Ricúpero also said that the Army troops which Bolsonaro sent to the Amazon to deal with this year’s fire season are not qualified to combat deforestation. He noted that the military has spent more money in a month on duty there than what IBAMA, Brazil’s environmental agency, spends in a year. However, IBAMA has been largely defunded under the current administration.
“The most that can we expect, on the basis of increasing and continuous pressure [on the government], is what the Americans call ‘damage control.’ If only we can contain the destruction it will already be a great goal, which I confess, I am not sure is attainable,” Ricúpero concluded.
Also at the press conference, former Central Bank President Armínio Fraga described a parallel between Covid-19 and climate change: “The tragic pandemic has raised an alarm, but with regard to climate issues, the alarm is not being heard. Partly because that crisis is slow and silent, but people have to keep in mind that the impact, at the end of the line, could be much bigger than the pandemic we are living in.”
Fraga stressed that climate change must be a top priority of Brazil’s economic policy. “We have the tools, such as those to suppress environmental crime, but it goes much further, because in addition to the shift in conscience, there is also the need for economic incentives, to which people react. If incentives are designed to avoid the use of fossil fuels, to stimulate new research and technologies, we will have a leap in quality [results], not only in foreign investment, but also in domestic [investment], which is now paralyzed.… The subjects of climate change, carbon and the environment where we live, should be [our] most important map.”
After the press conference, Fraga told the Folha newspaper that just changing the Minister of the Environment will not solve the country’s problems. “He [Ricardo Salles] executes a mandate that is delegated by the president. If the president changes his mind on that topic, that is fine. But if it is [only] to put another [minister in his place] who will do the same thing, it will not solve anything. In short, the problem comes from above,” said the economist.

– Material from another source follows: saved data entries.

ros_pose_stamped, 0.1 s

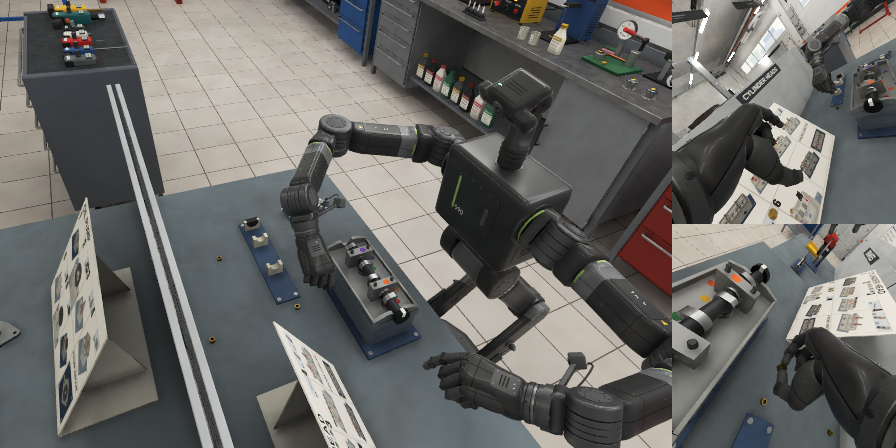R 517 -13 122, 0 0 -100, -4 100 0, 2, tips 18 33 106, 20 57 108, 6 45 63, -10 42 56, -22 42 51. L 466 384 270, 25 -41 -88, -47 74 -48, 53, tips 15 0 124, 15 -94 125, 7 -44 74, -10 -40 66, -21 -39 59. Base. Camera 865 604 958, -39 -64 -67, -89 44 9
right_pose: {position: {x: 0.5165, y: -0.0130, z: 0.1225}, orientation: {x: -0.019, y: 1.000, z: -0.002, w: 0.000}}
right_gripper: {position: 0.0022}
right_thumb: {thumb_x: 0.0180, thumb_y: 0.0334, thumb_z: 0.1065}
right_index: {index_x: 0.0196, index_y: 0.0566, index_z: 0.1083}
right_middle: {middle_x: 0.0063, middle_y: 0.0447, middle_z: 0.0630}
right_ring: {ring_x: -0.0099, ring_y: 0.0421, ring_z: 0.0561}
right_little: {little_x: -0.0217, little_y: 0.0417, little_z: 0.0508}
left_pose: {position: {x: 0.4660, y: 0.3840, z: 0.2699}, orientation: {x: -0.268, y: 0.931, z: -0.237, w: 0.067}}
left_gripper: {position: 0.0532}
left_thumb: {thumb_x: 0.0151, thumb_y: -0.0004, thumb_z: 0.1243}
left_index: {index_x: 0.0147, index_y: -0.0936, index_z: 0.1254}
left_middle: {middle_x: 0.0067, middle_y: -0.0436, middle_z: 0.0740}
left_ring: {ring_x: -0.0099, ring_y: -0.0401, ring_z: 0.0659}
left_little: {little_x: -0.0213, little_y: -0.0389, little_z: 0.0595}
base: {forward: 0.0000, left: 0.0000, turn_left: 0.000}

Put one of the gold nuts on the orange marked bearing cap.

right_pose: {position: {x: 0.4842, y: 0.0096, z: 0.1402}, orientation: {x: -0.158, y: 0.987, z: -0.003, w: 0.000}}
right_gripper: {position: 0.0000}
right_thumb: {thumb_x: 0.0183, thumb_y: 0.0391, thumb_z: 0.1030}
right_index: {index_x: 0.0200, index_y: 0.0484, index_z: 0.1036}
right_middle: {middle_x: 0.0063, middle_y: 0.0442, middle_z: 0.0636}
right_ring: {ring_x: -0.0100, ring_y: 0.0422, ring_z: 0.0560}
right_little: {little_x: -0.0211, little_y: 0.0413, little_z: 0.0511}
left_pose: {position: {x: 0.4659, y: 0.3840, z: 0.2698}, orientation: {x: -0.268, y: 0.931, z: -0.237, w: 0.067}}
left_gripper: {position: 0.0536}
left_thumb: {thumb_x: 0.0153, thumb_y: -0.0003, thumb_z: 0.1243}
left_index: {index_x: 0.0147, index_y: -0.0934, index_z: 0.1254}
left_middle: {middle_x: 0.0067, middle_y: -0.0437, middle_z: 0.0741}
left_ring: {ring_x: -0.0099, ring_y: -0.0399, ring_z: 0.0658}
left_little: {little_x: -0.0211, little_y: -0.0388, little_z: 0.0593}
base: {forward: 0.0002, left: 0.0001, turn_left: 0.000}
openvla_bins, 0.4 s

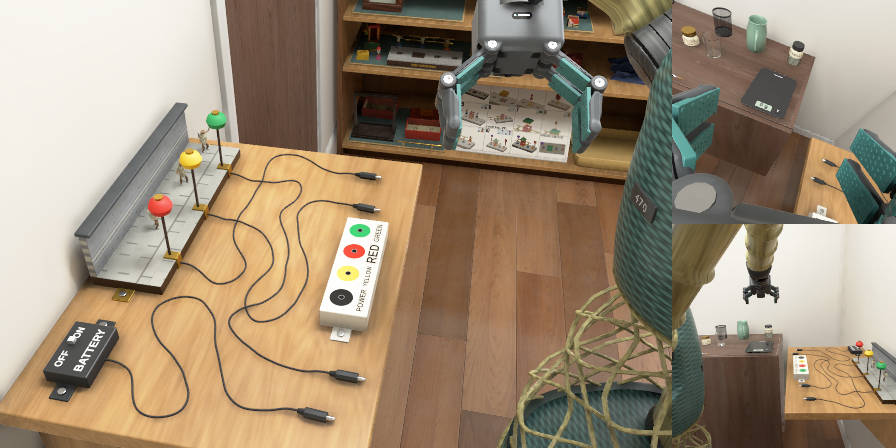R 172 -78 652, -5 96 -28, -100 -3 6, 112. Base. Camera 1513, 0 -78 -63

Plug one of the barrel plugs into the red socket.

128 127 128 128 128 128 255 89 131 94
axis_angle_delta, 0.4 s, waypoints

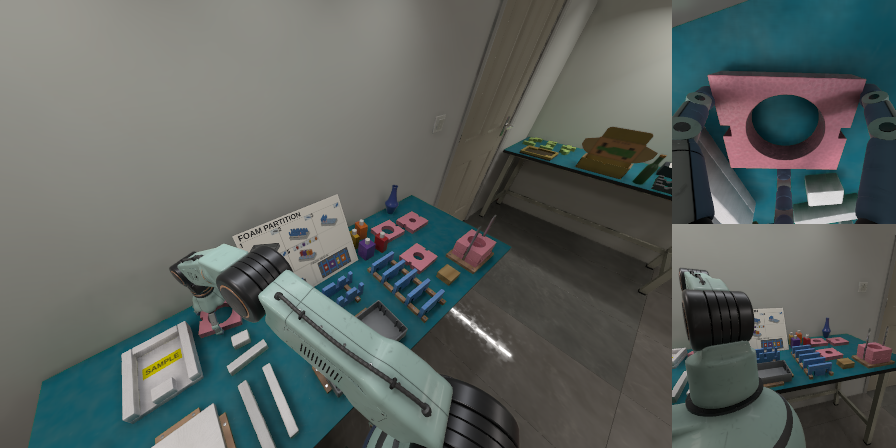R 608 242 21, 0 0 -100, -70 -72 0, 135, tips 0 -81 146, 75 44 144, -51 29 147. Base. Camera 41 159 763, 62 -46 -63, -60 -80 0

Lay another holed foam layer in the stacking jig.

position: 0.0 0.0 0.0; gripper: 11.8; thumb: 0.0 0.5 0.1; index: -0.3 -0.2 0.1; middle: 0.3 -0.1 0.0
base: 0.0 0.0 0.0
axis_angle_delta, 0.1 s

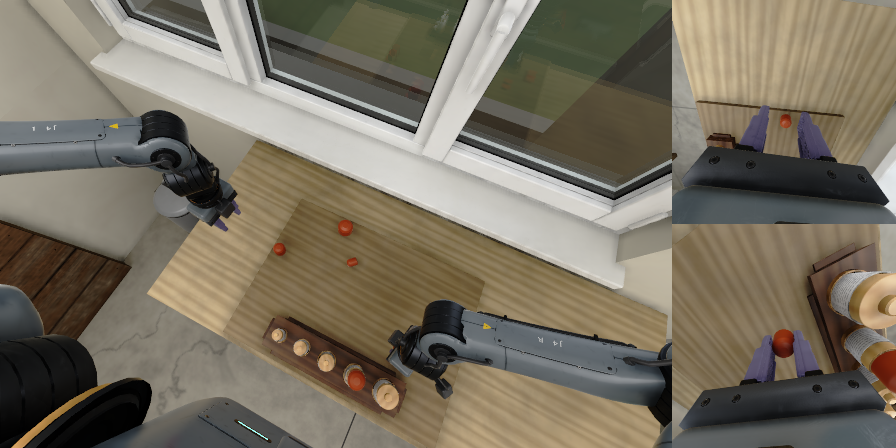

The letter signed by the 17 economic authorities, an initiative of the Climate and Society Institute (iCS) and the The World We Want Institute, presents four proposals for a green economy for the post-pandemic era: public and private investments in a low carbon economy; zero deforestation in the Amazon and the Cerrado; an increase in climate resilience; and a boost in new technology research and development.
“Depending on the climate scenario that we are going to encounter, the costs of neglecting climate events with systemic repercussions could be much higher than those of the current pandemic,” the letter states. “The potential calamitous impacts that climate change could have on financial stability have already made Central Banks internalize climate risks within their macroeconomic analyses… and caused financial markets to recognize and price, in a transparent way, such long-term risks.”
The Bolsonaro government has yet to offer a public response to the letter.
Banner image: Logging trucks are commonly seen rumbling along the Amazon’s roads, as they head toward river ports. Here a parked load waits to disembark at a private port on the banks of the Madeira River in the city of Porto Velho, Rondônia state. Image by Fábio Nascimento.